Il fallait adapter notre réglementation à cette nouvelle réalité. » Le même constat vaut pour les éditeurs de presse, dont les droits voisins connaissent une reconnaissance croissante au niveau international. « Les journalistes apportent leur propriété intellectuelle. Les éditeurs prennent des responsabilités de publication. Les deux doivent pouvoir bénéficier d'une protection adaptée », souligne-t-il. Au-delà de ces nouveaux bénéficiaires, les statuts prennent en compte les mutations profondes liées au développement du numérique et aux nouveaux modes d'exploitation des œuvres.

Des textes clarifiés

La réforme ne se limite pas à l'introduction de nouvelles dispositions. Plusieurs articles ont été entièrement réécrits afin d'améliorer leur compréhension et d'éviter les ambiguïtés d'interprétation, notamment en ce qui concerne l'organisation des Assemblées générales. Le texte passe ainsi de vingt à vingt-quatre articles. Quatre nouvelles dispositions viennent compléter l'architecture juridique de la Sodav tandis que plusieurs autres ont été réorganisées sans remettre en cause leur philosophie.

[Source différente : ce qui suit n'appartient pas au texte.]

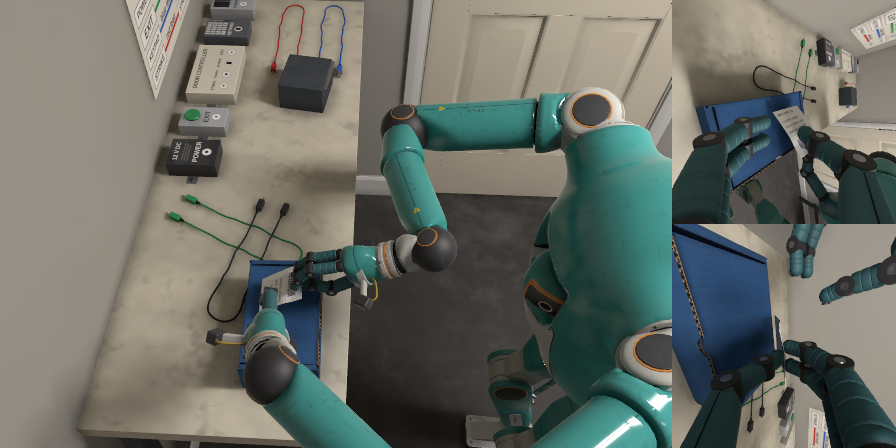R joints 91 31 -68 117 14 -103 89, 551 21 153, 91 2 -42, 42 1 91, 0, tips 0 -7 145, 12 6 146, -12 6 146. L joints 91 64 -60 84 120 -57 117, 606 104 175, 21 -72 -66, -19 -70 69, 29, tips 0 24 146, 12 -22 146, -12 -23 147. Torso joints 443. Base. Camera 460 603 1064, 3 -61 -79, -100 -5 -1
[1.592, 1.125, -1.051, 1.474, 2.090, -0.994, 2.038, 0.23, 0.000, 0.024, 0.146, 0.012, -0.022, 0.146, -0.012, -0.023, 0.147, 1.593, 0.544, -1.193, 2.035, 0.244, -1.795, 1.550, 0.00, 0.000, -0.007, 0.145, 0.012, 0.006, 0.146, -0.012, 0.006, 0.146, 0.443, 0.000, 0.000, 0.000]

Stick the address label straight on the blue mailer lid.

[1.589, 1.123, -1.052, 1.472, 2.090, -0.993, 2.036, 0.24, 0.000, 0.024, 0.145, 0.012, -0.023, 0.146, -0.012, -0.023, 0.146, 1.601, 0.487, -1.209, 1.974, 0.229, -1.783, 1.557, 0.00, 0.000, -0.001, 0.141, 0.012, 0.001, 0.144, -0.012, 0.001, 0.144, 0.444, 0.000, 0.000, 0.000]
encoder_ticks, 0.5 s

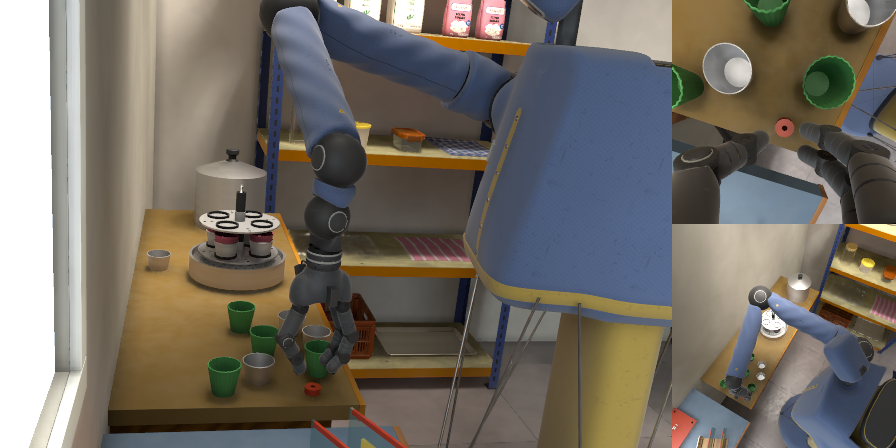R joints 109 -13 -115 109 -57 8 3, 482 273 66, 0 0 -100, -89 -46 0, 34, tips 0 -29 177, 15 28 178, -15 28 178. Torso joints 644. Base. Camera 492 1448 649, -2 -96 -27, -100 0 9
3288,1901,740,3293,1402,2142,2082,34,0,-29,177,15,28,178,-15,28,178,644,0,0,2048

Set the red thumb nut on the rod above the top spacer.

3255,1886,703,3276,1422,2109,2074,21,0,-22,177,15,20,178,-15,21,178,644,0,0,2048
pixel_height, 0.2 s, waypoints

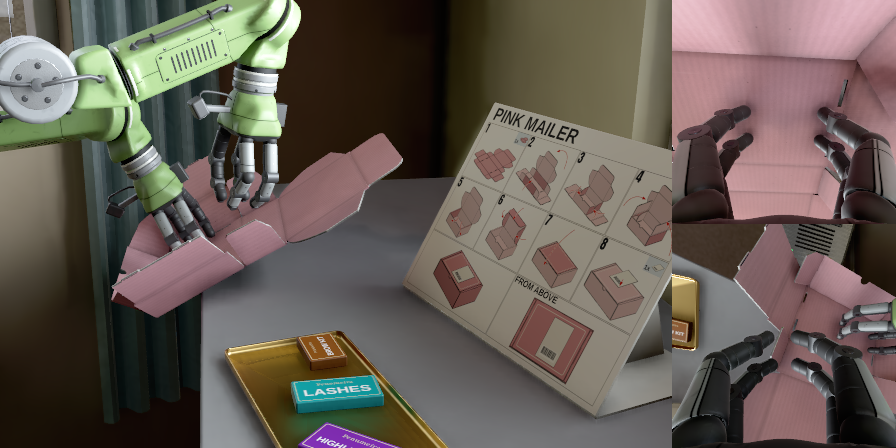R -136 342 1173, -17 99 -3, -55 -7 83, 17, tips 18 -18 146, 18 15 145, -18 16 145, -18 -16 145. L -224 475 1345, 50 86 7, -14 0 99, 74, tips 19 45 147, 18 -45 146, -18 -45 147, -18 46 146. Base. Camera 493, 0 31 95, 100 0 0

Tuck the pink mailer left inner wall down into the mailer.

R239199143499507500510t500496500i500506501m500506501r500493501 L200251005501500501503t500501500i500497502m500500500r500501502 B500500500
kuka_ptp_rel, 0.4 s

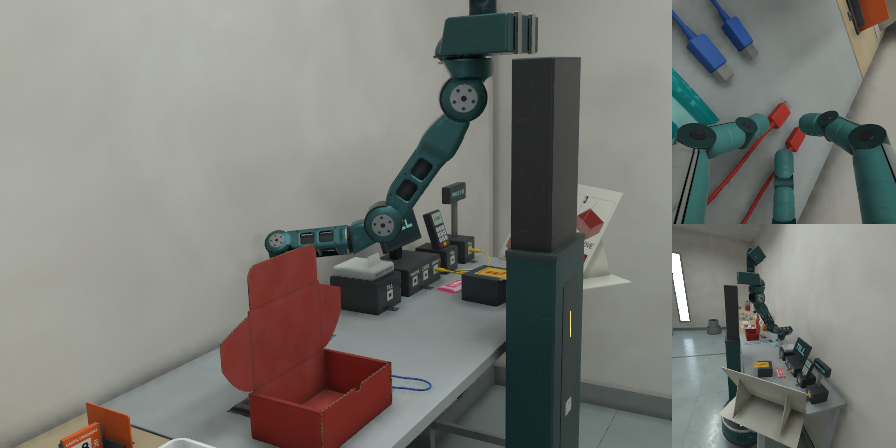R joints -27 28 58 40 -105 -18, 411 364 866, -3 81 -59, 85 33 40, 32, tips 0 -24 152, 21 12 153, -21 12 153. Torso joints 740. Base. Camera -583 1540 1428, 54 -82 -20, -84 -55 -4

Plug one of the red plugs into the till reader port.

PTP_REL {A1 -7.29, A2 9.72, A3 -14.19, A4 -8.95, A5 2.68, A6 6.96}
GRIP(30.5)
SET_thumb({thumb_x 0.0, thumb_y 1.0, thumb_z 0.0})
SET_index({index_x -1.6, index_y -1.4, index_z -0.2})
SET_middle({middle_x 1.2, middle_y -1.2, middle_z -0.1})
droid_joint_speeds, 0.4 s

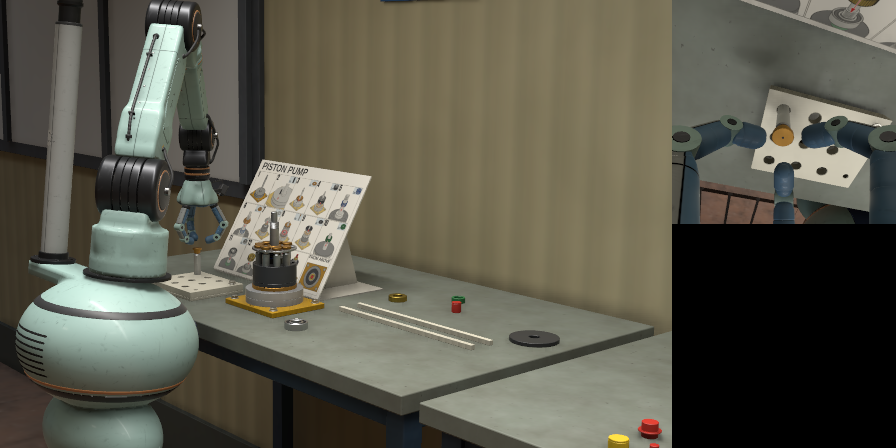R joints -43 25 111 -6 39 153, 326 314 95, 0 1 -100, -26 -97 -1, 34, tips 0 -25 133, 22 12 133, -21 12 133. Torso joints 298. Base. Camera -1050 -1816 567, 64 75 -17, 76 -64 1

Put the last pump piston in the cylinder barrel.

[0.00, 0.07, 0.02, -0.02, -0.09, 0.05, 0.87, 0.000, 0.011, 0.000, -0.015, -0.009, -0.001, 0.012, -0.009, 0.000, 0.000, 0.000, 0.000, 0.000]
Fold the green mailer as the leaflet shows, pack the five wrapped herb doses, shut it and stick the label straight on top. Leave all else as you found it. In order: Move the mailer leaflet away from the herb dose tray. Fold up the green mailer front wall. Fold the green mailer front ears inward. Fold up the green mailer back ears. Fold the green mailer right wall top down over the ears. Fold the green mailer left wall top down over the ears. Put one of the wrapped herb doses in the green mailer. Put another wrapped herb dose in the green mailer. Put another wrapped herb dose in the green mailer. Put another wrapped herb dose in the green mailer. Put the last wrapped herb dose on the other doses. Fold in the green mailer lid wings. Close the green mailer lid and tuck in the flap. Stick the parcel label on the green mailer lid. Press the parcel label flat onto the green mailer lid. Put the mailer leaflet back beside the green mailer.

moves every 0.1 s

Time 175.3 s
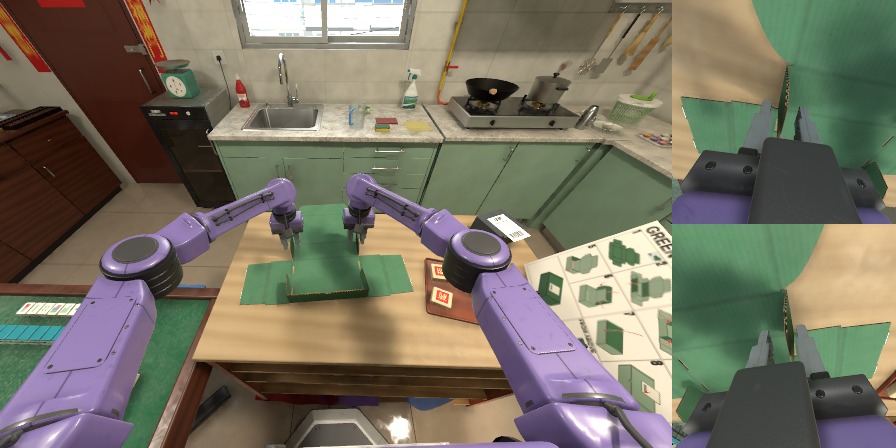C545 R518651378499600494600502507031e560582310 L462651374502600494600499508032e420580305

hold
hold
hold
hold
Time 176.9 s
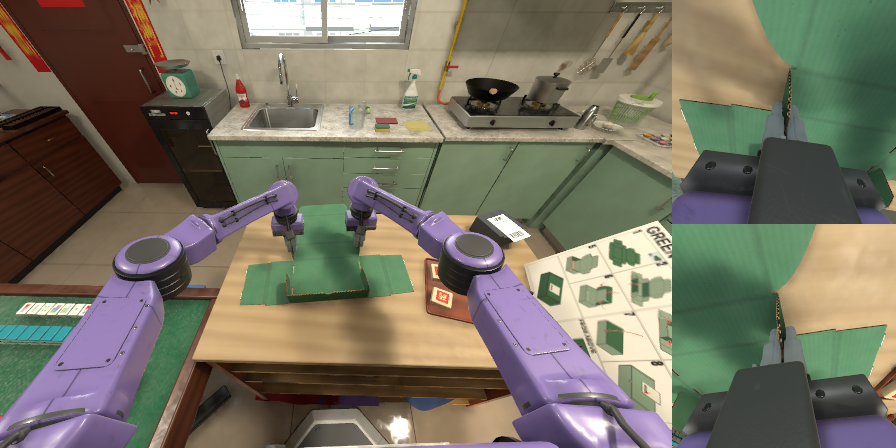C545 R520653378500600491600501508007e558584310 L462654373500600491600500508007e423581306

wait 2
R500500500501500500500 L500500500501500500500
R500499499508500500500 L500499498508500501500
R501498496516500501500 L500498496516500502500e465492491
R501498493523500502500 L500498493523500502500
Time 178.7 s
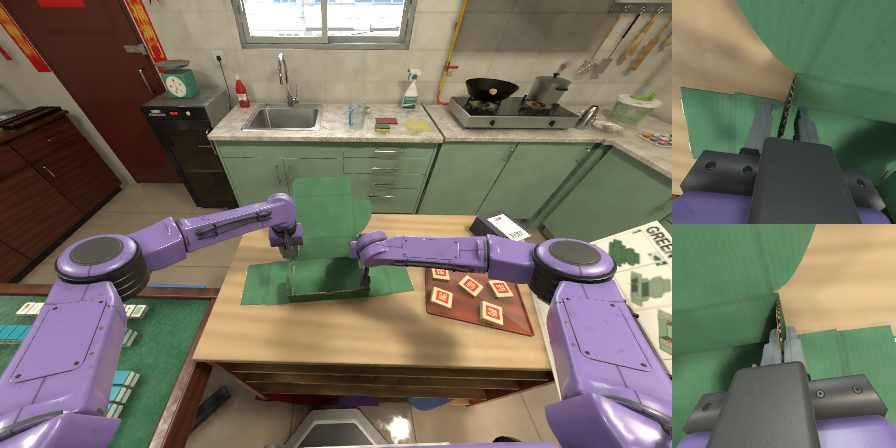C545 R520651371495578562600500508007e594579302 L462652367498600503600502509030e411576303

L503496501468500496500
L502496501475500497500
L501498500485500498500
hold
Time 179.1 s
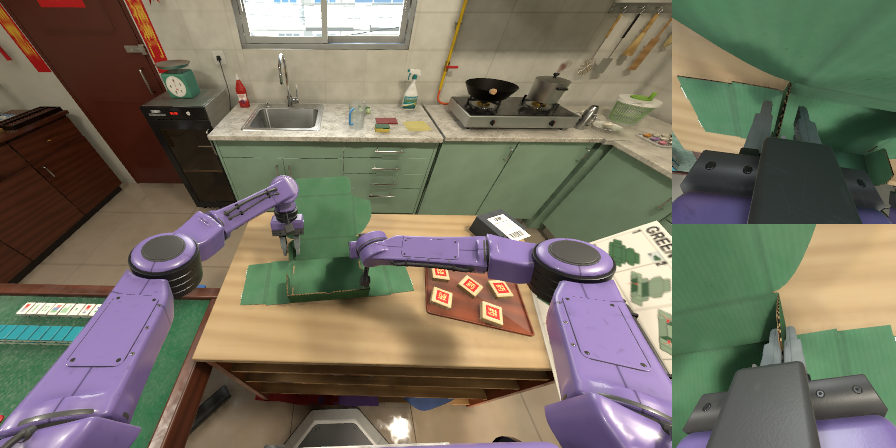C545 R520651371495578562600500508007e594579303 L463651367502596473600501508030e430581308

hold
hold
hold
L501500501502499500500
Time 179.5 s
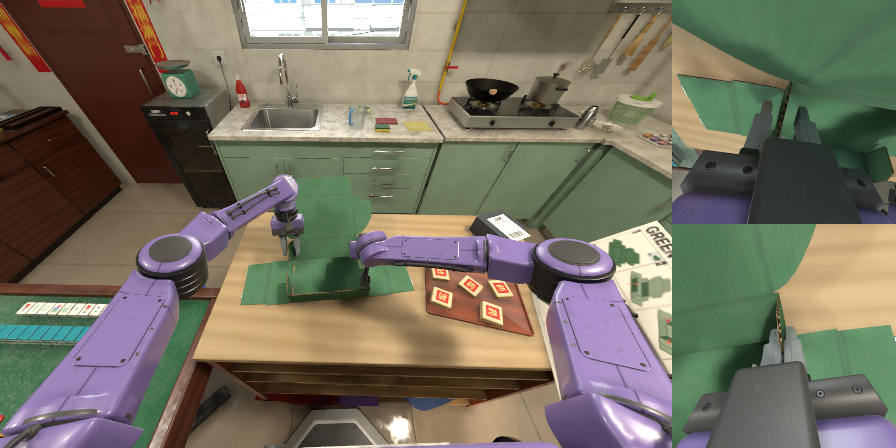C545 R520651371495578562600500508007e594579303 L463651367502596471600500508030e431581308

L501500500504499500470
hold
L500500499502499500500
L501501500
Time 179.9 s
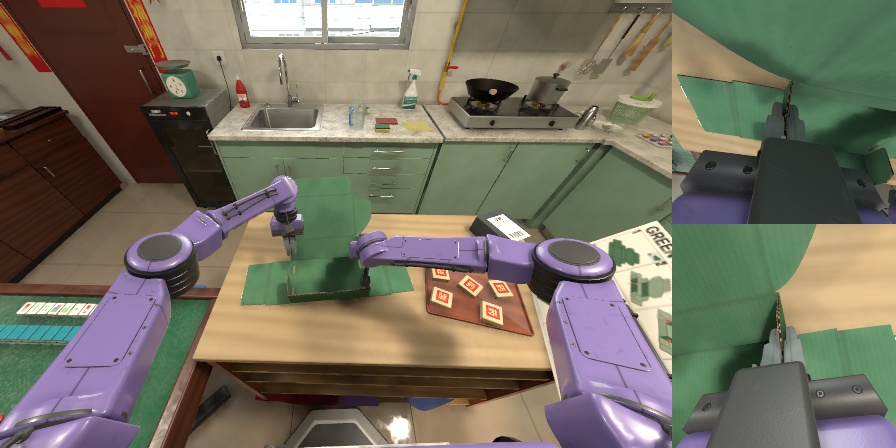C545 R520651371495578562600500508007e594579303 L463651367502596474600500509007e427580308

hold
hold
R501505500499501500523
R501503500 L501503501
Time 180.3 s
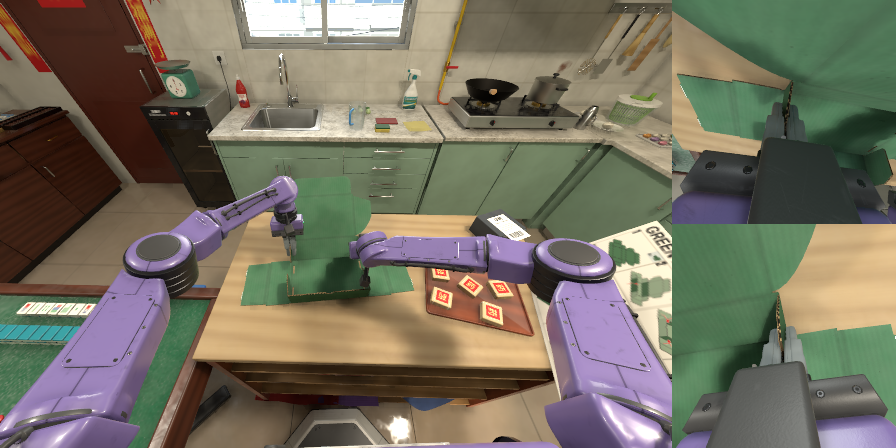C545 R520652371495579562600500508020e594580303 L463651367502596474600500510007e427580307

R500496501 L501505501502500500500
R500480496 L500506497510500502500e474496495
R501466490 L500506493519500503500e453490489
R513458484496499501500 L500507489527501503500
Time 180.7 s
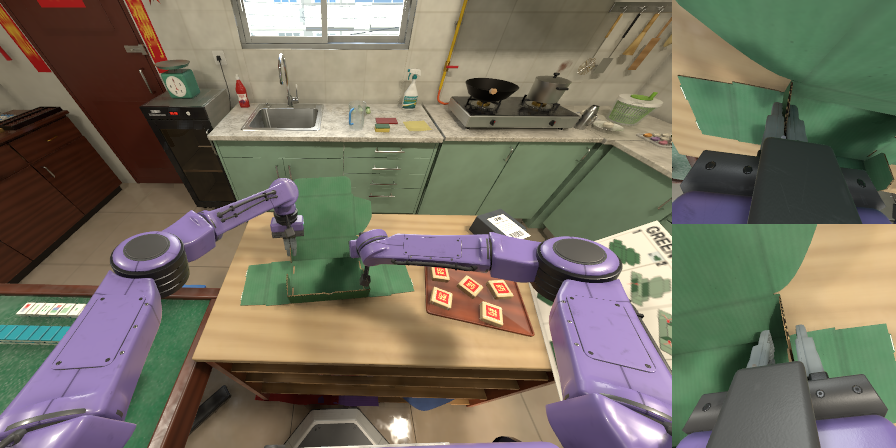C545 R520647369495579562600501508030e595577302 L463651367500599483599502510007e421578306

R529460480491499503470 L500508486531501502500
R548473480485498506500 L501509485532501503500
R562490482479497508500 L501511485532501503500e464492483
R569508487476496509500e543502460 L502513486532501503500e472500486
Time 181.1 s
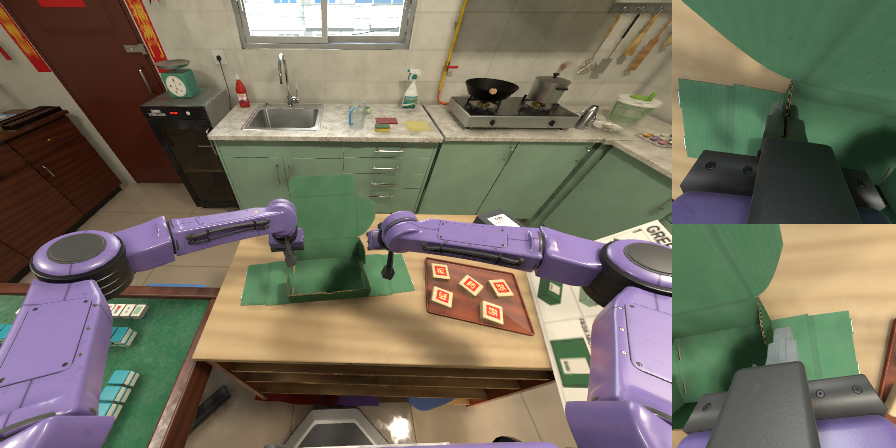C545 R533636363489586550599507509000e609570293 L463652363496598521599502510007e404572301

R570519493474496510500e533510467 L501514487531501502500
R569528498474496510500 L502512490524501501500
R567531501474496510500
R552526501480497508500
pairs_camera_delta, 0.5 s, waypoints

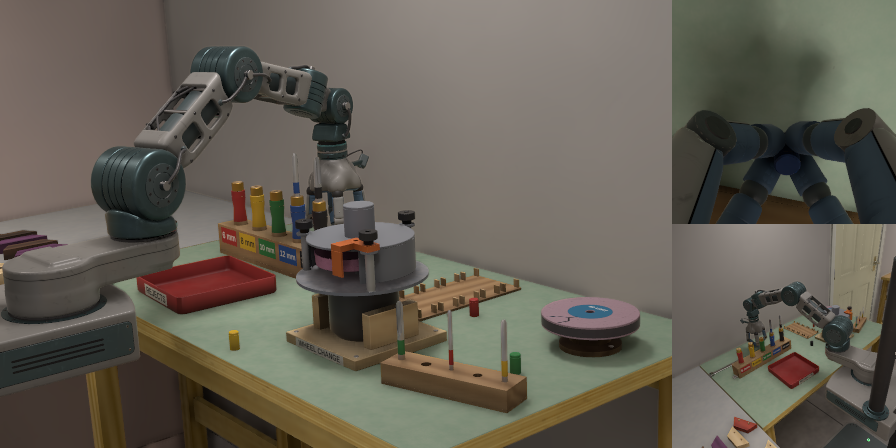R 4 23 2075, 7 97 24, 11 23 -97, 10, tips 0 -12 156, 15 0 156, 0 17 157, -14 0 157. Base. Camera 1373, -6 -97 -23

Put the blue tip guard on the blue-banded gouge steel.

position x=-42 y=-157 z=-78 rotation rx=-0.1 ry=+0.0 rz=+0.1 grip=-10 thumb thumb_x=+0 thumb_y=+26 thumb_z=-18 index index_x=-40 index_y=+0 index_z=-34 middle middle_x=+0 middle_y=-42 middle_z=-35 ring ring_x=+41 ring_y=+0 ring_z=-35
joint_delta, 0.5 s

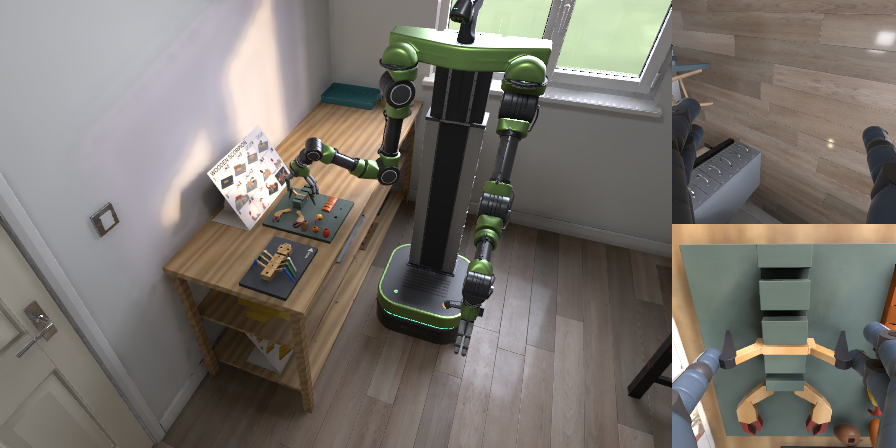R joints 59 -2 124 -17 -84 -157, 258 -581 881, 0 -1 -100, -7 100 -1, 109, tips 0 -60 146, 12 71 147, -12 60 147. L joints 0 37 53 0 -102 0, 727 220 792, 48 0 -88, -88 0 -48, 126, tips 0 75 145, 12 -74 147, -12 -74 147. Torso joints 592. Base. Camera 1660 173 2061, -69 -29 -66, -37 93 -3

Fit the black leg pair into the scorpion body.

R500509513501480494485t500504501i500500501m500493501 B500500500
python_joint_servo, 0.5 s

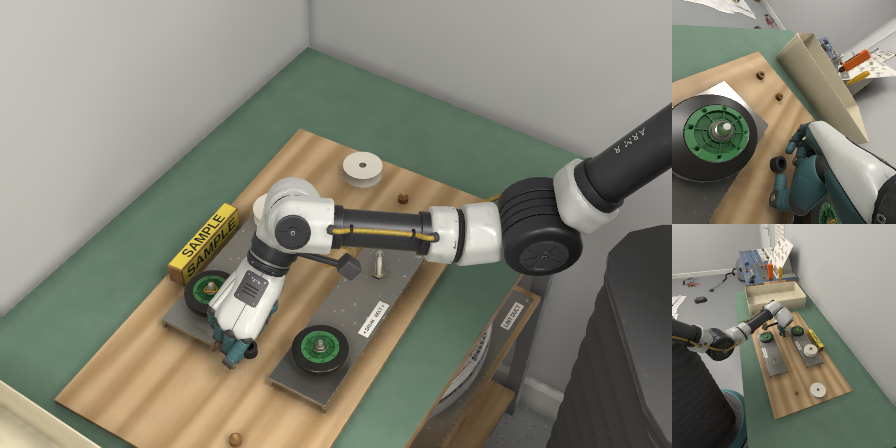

Pour Ngoné Ndour, présidente du Conseil d'administration, cette modernisation constitue une étape importante dans le développement de l'institution et répond aux attentes exprimées depuis plusieurs années par les sociétaires.

Les responsables de la Sodav voient dans cette réforme un levier pour renforcer durablement la crédibilité de la société de gestion collective. L'Assemblée générale a d'ailleurs rappelé son caractère souverain : les propositions élaborées durant les concertations préparatoires ne sont devenues effectives qu'après leur adoption par les sociétaires réunis en Assemblée générale extraordinaire. « Tant que l'Assemblée générale ne les avait pas validées, il ne s'agissait que de projets. Aujourd'hui, ce sont désormais les nouveaux statuts de la Sodav », rappelle Aly Bathily.

Dans un environnement marqué par la révolution numérique, l'apparition de nouveaux modèles économiques et la complexification des mécanismes de protection des œuvres, la société entend désormais disposer d'outils juridiques plus adaptés. Avec cette réforme, la Sodav affiche l'ambition de consolider sa gouvernance, d'accroître la confiance des ayants droit et d'améliorer la protection des auteurs, artistes-interprètes, producteurs, journalistes et autres titulaires de droits.

Au-delà de la simple révision des statuts, l'Assemblée générale du 25 juin 2026 apparaît ainsi comme un véritable tournant institutionnel pour la société de gestion collective, qui entend désormais inscrire son développement sous le signe de la concertation, de la transparence et d'une meilleure adaptation aux défis contemporains de la propriété intellectuelle.